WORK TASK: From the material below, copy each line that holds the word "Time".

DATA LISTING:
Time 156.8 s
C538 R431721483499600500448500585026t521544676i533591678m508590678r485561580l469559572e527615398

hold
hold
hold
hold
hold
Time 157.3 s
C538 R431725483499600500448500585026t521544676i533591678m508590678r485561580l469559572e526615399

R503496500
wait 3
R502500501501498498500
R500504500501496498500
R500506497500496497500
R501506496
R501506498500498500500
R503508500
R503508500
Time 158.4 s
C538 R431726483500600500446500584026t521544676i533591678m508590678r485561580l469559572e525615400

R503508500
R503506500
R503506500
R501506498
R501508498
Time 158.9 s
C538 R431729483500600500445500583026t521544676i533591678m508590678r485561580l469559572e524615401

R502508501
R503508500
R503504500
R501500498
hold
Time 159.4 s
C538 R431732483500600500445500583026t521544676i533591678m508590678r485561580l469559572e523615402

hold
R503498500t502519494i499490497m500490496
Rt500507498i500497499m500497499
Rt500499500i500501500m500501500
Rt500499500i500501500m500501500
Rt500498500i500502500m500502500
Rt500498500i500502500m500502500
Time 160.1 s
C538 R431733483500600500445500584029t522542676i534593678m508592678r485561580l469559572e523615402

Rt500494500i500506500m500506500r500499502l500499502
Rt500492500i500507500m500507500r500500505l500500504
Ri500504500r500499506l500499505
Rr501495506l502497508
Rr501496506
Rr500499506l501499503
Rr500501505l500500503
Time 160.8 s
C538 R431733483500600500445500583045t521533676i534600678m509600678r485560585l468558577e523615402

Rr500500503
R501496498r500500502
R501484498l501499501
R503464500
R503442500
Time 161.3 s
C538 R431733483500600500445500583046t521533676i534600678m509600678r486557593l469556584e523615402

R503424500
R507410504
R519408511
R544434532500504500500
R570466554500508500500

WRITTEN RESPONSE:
Time 156.8 s
Time 157.3 s
Time 158.4 s
Time 158.9 s
Time 159.4 s
Time 160.1 s
Time 160.8 s
Time 161.3 s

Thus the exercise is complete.